Define the data quality environment
- There are some options worth investigating when considering a data quality environment. The main criteria for selecting a data quality environment are cost, available resources and implementation time. Quite often data quality intiatives have a shorter timeframe than most information technology projects. They also typically have smaller budget allocation. However, they most definitely require additional resources. This mix brings about a necessity to plan for deployment of the data quality environment. One possible strategy is to procure the required hardware and software, dedicate a team of trained data quality practioners and begin the work of remediating data. Another possible strategy is to leverage leased based solutions where data is hosted on a secured cloud instance, lease terms are defined for software and experienced consultants are engaged to conduct the analysis. Often, these two strategies are combined in a phasic nature where the initial phase involves the latter and the subsequent phase involves the former.

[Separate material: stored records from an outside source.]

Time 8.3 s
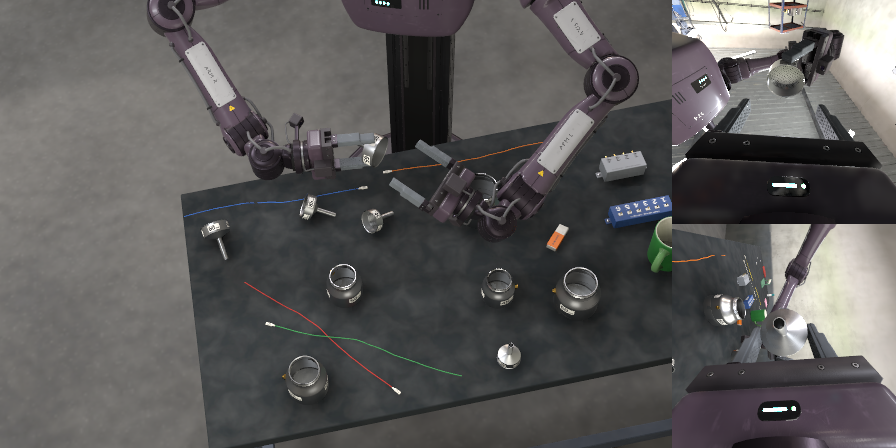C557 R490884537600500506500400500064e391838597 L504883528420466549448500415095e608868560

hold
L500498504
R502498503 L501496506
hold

Hardware requirements include a dedicated server with an 8 core CPU with 8 GB of RAM and at least 200-400 GB of fast disk storage
Software requirements include a database management server and data quality toolset that includes assessment, remediation and reporting functions
Human resource requirements include a dedicated team that has knowledge of typcial data quality issues, data management techniques and business intelligence reporting
Extract the data and land it to the data quality environment
- Now that we know why we are performing data quality analysis, what data we are performing it on and where we are performing the analysis it is time to get the data staged into the data quality environment. This step is often underestimated and requires a level of planning that includes resources to extract the data and scheduling to coordinate appropriate times for data extraction and transfer.
The CRM DBA team develop and initiate the required queries to extract the defined data during production off-hours and transfer the data to the data quality environment no later than 24 hours following the completion of extraction completion.

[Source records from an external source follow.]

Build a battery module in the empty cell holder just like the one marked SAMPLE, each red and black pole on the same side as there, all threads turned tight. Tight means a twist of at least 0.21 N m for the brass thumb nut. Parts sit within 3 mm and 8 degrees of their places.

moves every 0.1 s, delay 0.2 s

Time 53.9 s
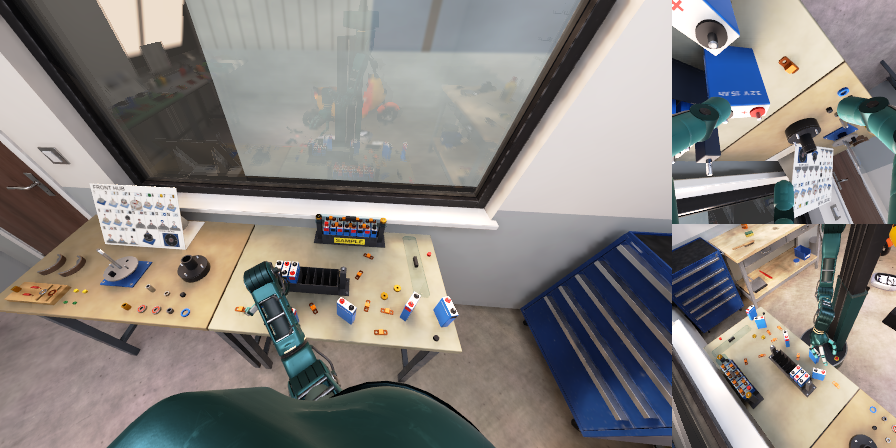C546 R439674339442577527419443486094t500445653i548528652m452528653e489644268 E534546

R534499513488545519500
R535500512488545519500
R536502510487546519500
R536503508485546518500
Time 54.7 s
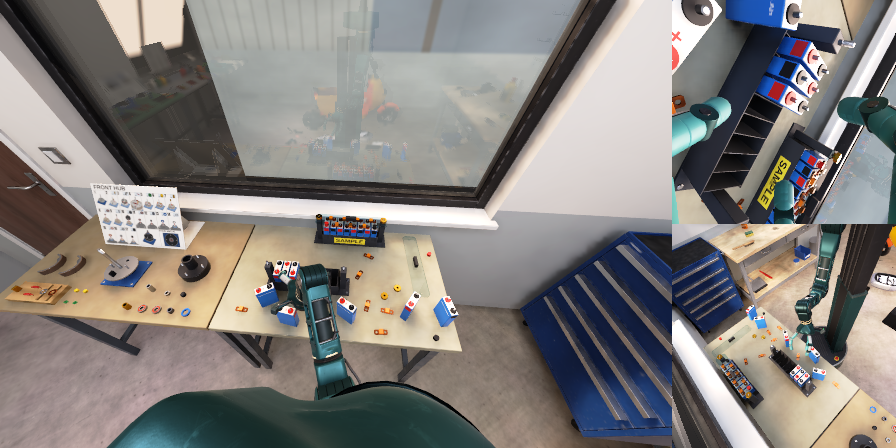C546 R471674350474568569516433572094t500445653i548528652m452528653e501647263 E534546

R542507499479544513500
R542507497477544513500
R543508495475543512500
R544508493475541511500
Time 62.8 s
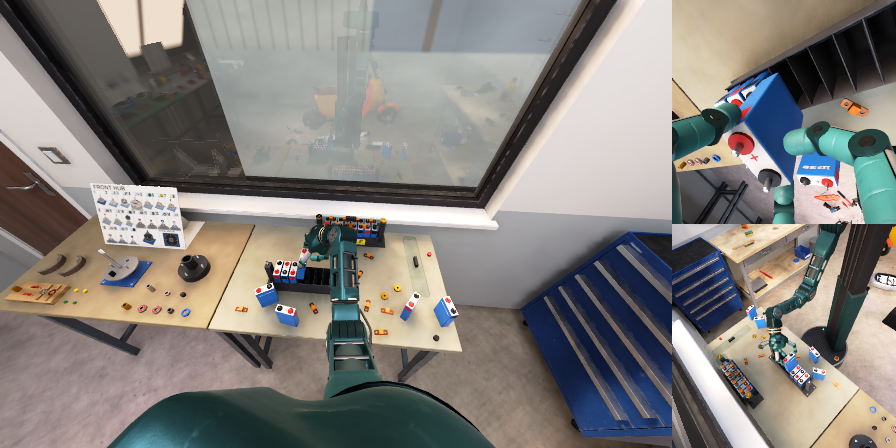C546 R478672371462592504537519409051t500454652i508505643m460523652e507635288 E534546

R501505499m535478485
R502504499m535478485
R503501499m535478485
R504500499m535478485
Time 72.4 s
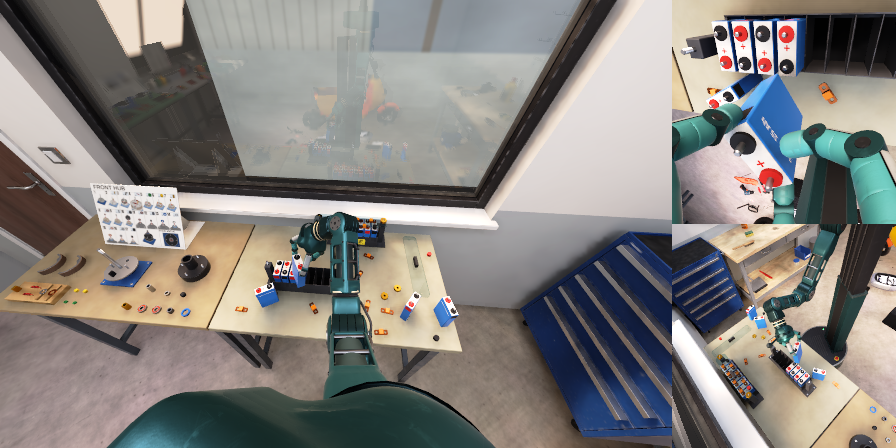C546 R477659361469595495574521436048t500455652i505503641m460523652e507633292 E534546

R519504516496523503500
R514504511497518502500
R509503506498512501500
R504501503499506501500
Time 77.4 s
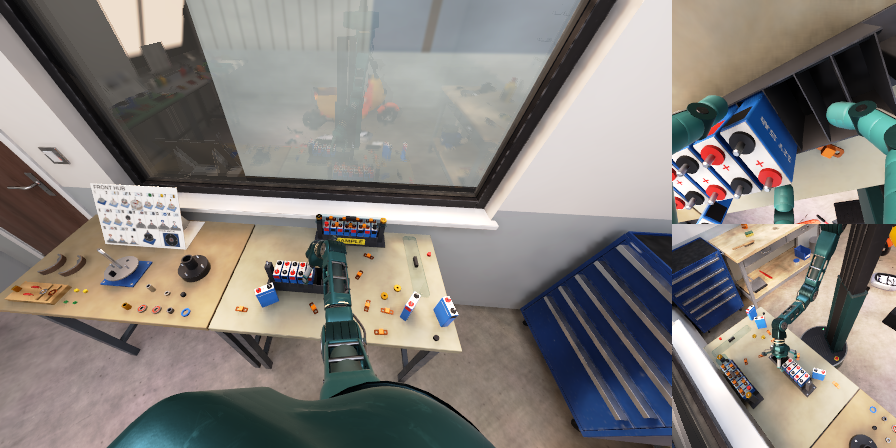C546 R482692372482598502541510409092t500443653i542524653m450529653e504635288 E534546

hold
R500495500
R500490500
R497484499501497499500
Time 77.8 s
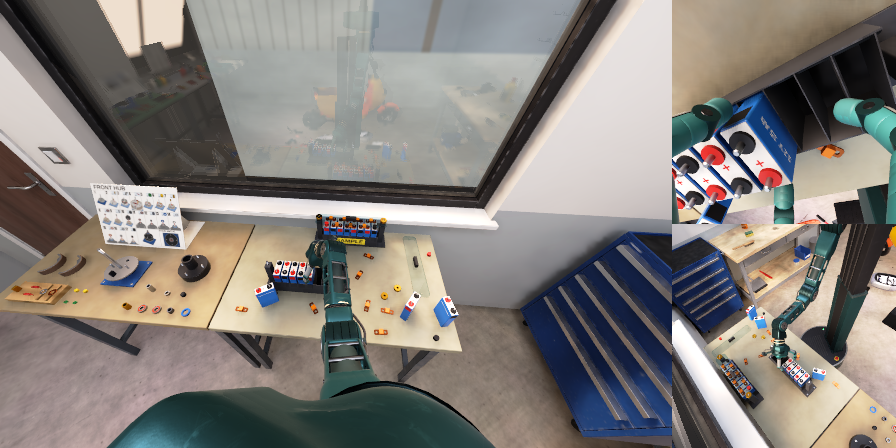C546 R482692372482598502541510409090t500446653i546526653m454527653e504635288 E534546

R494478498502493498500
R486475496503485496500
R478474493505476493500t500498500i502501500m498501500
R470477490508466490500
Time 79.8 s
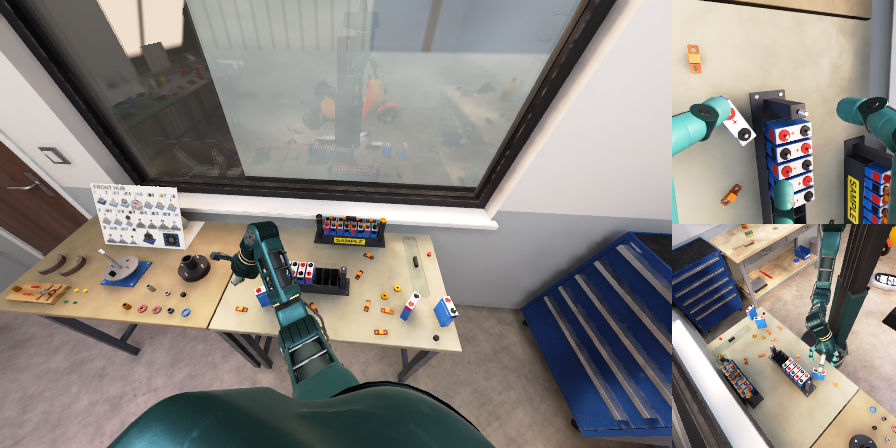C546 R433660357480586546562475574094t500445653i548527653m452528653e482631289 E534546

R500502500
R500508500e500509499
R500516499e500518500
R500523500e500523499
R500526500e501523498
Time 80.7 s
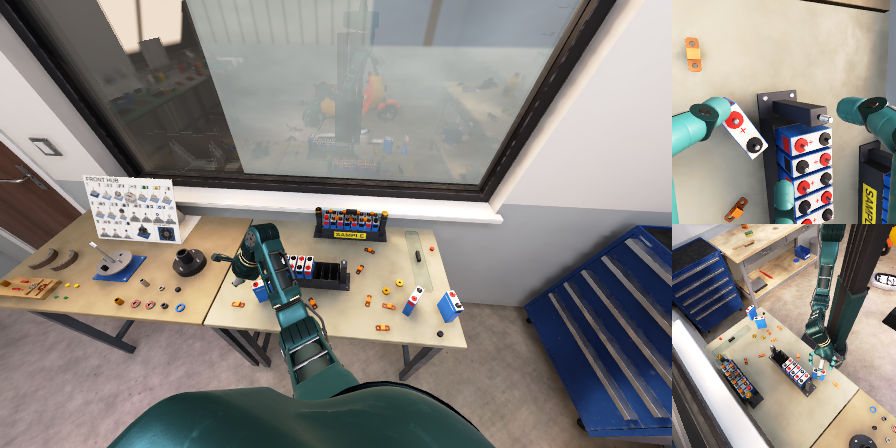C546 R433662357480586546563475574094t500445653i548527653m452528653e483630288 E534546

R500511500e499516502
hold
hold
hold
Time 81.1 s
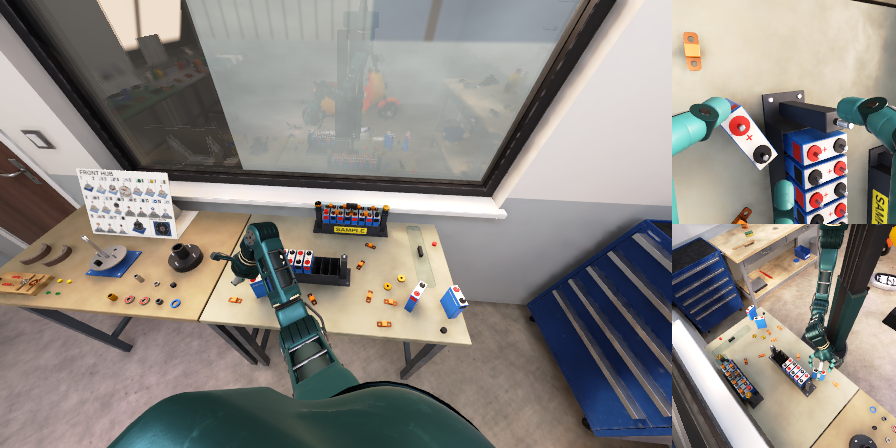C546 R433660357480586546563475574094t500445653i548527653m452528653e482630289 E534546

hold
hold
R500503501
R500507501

It should be evident from this checklist that there are quite a few of time intensive tasks that need to take place prior to performing data quality analysis. I’ve listed them in the order I have found most chronically. Following this checklist is a way to establish momentum for a data quality project from the onset while reducing resource churn. I’ve formed this checklist by encountering a lack of momentum and experiencing extensive resource churn through the years. Hopefully it can prevent others from experiencing this by setting clear expectations of what it takes to be prepared!